Три ступени, указанные Платоном, относятся к человеку, к процессу его обучения и воспитания, но можно и должно отнести и к человечеству в перспективе его исторического развития.
Первая ступень - это язычество, прежде всего классическая древность; вторая - период истории, когда возникли развитые религии мира, что связывают прежде всего со Средневековьем; третья ступень - это эпоха Ренессанса, когда античный эстетизм через неоплатонизм христианских мыслителей и художников снова проявляет свою жизнестроительную сущность и мощь, с восхождением к высшей красоте, какова ренессансная классика.
Такова парадигма развития личности и человеческой культуры и цивилизации Запада и Востока, несмотря на специфические особенности эпох и этносов.
Такова же парадигма развития личности и русской культуры и цивилизации, что прояснивается со всей очевидностью с осознанием ренессансных явлений истории Российского государства за последние три столетия, когда Россия определяла ход мировой истории, вопреки самомнению стран Западной Европы и США.
Достойно сожаления, мы сами не сознавали сущности ренессансных достижений русской культуры, заглядываясь на блестки западной цивилизации, что ныне доведено до абсурда, с разрушением великого государства, с разграблением его богатств, и этот абсурд продолжается, с угрозой распада РФ.
В этих условиях и встает вопрос: что сталось с триединой сферой «поэзия, любовь, красота», высшей сферой человеческого бытия?
С горечью пришлось уже констатировать, что мы живем в самое непоэтическое время, какое когда-либо выпадало в России, более того, в антипоэтическое время, с торжеством во всех сферах жизни беспорядка, беспредела и буржуазности, с мещанами во дворянстве там, где объявился так называемый высший свет и где заполучить потомка какого-нибудь русского князя бывает редкая удача.
Стихов не читают. Вероятно, упал интерес и к живописи, несмотря на обилие выставок. Стихи если и пишутся, то с учетом вкусов избранной публики, как и с выставками постмодернистских поделок.
Поначалу этот процесс саморазрушения поэзии и жизни шел лишь в искусстве с его дегуманизацией и деидеологизацией.

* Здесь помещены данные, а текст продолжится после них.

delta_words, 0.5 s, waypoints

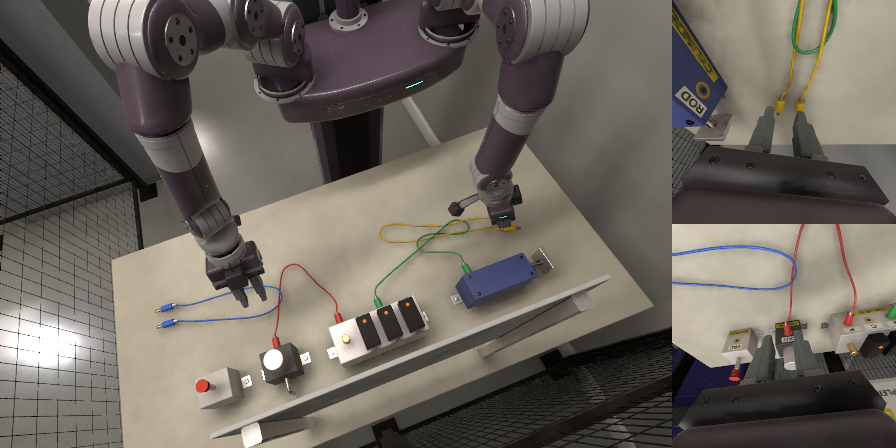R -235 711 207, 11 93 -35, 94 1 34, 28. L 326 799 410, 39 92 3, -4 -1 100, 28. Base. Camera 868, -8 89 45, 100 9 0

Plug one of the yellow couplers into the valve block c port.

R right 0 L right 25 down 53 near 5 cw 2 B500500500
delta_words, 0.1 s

Теперь он проник в саму жизнь, с распадом и разрушением устоев жизни как общественной, так и индивидуальной., - это бросается в глаза прежде всего в мусоре из бутылок и упаковки, заполонивших дворы, улицы, дороги, железнодорожные пути, леса и поселки.

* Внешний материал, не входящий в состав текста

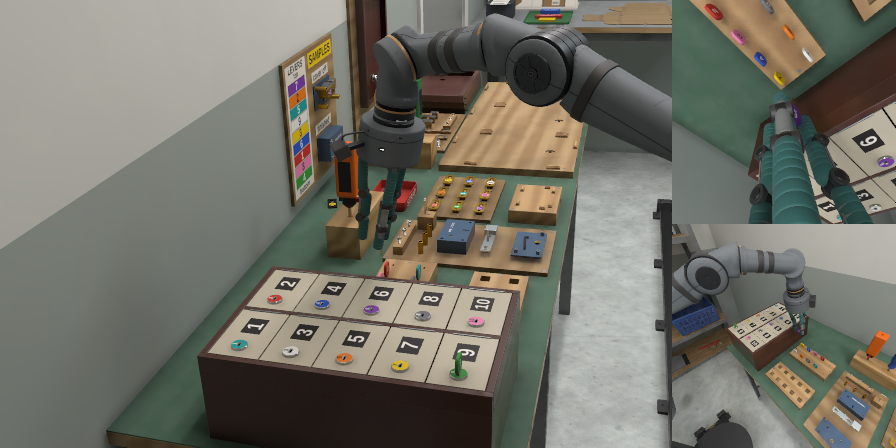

Но ведь также замусорены наши души всевозможными упаковками вещей и идей одноразового использования, как и рекламой, рассчитанной, вероятно, на дебилов. Куда деваться от этих свалок мусора всюду и рекламы, плодящей этот мусор? А никуда. Наши души исчезают в этих свалках мусора. Поэзия покидает леса, улицы прекрасного города, поэзия покидает человека, который превращается в потребителя, собственника, зомби.
В условиях антипоэтического времени любовь превращается в секс с его свободой угождать страстям и желаниям, пусть самым разнузданным и извращенным, как своим, так и чужим. Все покупается и продается. Ни одна из животных популяций, в отличие от человеческой, такого не достигла. Не говоря о войнах. И это называют цивилизацией.
Да, воистину цивилизация человекоподобных, неудивительно, с звездными войнами, в которых принимают участие роботы с тем же успехом. А человек уже не одно столетие пытается создать культуру как среду обитания, с переходом в сферу искусства, то есть с восхождением к высшей красоте. Но все высшие устремления словно не выносит человеческий дух, и все возвращается в круги своя.
И встает вопрос: что же происходит в условиях антипоэтического времени с красотой?
Поэзия, любовь во все века были проблематичны, но там, где проступала красота, была и поэзия, и любовь. О том с исчерпывающей полнотой сказал Пушкин в стихотворении «Я помню чудное мгновенье...»
Что же сталось с красотой?
В России, вопреки старению и обнищанию населения, вопреки замусоренности городов, поселков и лесов, вопреки беспределу криминальных структур, распродающих русских девушек оптом и в розницу по странам и весям, вопреки величайшему беспорядку в стране, красоты стало больше. Разумеется, прежде всего девичьей, женской красоты, самой хрупкой и гибкой, самой беззащитной и легкоранимой.
Выходя на прогулку, при посещении Эрмитажа или Русского Музея смолоду постоянно, я привык видеть всех и каждого, все гримасы и уродства, но и лица, отмеченные той или иной особинкой прелести и красоты. Замечаешь невольно чистый блеск глаз, волос, лица, и красота одаривает тебя улыбкой радости и торжества. Ничего личного, отрада бытия.